If you survive and emerge from the early game it's easy. Early game is a lot harder than CivV because of certain things like no longer being able to bribe AI to war, AIs going to war on CS and no one cares, crazy barbs on steroids (and I though hand axes were quite annoying in BNW, but they've got NOTHING on civVI barbs).
heeeeeeeeeeeeeey I haven't seen you post in a good while :)

I've never had much issues with early AI wars. You just have to unlearn the Civ5 concepts and open with 3 Slingers AND THEN think about expanding. It may have been some luckier RNG but I did spawn near Scythia and went all war from the word go, ignoring my expansion and culture and growth. But on turn 55-ish I had 5-6 cities and zero angry neighbors.

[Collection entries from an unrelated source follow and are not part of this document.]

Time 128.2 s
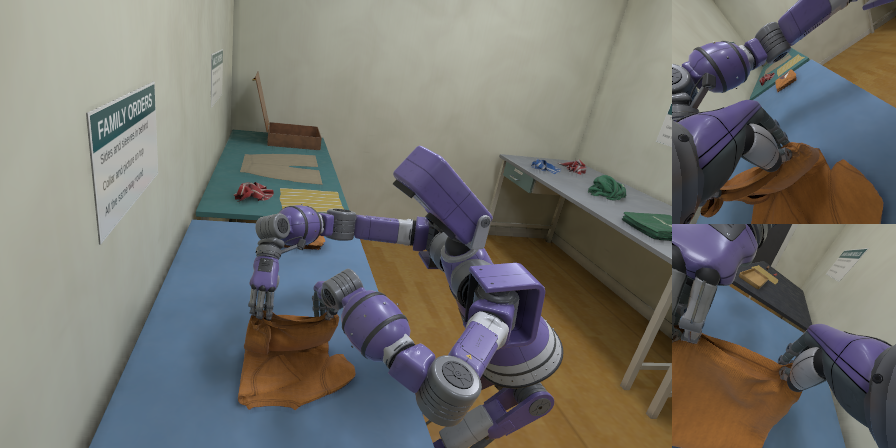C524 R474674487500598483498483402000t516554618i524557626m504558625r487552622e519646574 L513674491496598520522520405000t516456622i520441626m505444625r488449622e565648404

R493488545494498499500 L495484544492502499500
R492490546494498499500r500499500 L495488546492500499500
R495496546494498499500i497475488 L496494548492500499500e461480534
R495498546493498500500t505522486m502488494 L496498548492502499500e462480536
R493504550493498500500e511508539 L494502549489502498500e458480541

What sunk my game though was seeing barb mech infantry before I even got the normal infantry since I didn't had enough cities to keep up the science pace with the runaway on the other continent which translated to barbs having quite impressive median techs. But that was due to inexperience since I don't really play the late game much, I pretty much always stop after 100-150 turns after I clear out my neighbors and assume (wrongly) it should be smooth from this point. So cruise control micro is not an option, spamming cities until turn of victory is. Not a lot of fun I guess, unless you go romp and stomp, at least that gives dynamics
 
I was playing as France on the second highest difficulty (it was my I think 5th game, so not extremely experienced, but not a beginner either) and I noticed that Portugal is getting very close to cultural victory and America to scientific victory. I also noticed that some enemies (especially America) had much better units than I.

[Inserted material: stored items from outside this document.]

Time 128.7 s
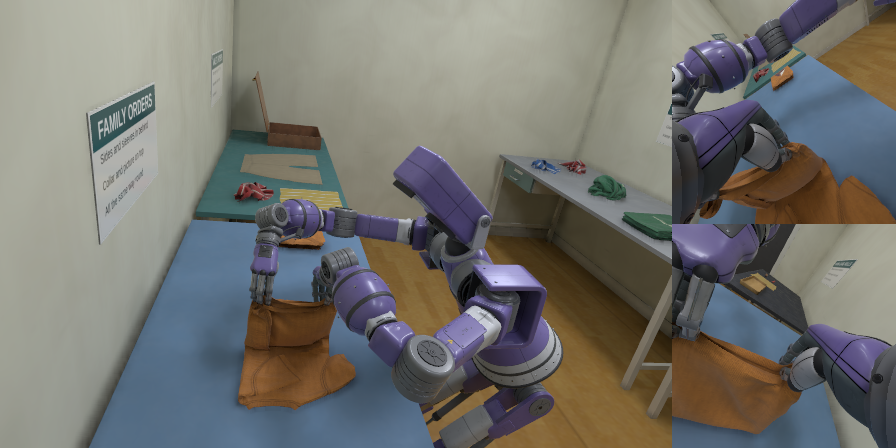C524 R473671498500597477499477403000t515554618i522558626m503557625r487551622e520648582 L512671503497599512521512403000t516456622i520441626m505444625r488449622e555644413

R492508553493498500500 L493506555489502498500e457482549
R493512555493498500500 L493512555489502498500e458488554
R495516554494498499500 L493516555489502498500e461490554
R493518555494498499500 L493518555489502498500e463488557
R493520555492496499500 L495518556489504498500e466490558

So I thought this game was not so easy as everyone says. I had to do something with the situation, so I tried to conquer some cities from Portugal and I started to use spies against them and America. I also tried to improve my culture as a defence agains Portugal turism. The battle was quite hard, because the civs were far away and almost surrounded by other civs (which would not give me open borders for longer times).
In the end, I didn't capture a single city but I think I crimpled them by pillaging, especially by coast (coastal raid).
The point is, I won quite easily a scientific victory, even though America was somewhere in the middle column on the victory screen, while I still didn't even had the tech required to build spaceports. And I also could win cultural victory, if I focused on it. So, after all - yes, it was quite easy :D Not an automatic victory, but the AI wasn't very good in the final steps.